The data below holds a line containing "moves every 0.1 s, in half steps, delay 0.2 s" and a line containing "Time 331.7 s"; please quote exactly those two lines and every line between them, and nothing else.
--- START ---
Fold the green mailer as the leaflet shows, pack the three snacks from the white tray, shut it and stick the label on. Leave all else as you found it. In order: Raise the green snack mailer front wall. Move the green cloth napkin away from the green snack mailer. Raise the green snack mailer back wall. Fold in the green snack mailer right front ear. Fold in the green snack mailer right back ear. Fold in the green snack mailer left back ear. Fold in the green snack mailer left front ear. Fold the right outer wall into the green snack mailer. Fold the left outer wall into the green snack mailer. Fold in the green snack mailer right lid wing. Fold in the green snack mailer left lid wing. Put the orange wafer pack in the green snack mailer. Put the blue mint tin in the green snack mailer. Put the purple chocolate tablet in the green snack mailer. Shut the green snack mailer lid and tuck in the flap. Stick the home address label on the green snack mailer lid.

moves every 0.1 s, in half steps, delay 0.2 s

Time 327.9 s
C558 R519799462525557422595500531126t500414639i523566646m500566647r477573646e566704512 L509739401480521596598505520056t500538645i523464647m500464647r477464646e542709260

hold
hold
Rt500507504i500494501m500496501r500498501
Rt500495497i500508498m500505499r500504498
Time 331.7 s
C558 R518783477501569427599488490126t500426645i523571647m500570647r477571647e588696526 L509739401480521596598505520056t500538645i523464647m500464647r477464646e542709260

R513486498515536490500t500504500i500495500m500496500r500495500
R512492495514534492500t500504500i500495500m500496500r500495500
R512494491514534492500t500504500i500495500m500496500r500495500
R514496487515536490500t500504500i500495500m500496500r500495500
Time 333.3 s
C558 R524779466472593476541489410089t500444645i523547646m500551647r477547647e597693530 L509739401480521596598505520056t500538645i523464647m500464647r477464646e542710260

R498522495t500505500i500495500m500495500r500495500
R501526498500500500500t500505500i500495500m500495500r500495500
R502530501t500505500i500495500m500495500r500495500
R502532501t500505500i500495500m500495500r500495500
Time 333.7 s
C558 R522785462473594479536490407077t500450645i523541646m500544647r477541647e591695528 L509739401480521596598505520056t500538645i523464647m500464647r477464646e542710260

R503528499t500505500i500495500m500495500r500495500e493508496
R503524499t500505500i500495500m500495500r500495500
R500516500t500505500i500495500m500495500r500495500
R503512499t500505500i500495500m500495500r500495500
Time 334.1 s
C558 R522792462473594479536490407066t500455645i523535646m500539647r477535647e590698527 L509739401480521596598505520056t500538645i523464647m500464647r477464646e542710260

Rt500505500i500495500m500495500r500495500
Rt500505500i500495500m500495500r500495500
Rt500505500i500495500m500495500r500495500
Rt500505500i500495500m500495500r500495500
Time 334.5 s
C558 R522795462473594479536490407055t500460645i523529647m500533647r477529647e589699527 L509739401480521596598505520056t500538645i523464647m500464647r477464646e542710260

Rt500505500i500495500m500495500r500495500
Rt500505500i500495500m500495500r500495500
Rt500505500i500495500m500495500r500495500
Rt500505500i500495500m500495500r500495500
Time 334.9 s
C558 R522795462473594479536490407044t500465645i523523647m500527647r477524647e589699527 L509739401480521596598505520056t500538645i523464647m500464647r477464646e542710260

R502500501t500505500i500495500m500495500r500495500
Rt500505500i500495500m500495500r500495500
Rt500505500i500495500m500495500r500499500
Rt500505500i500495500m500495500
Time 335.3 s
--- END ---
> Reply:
moves every 0.1 s, in half steps, delay 0.2 s

Time 327.9 s
C558 R519799462525557422595500531126t500414639i523566646m500566647r477573646e566704512 L509739401480521596598505520056t500538645i523464647m500464647r477464646e542709260

hold
hold
Rt500507504i500494501m500496501r500498501
Rt500495497i500508498m500505499r500504498
Time 331.7 s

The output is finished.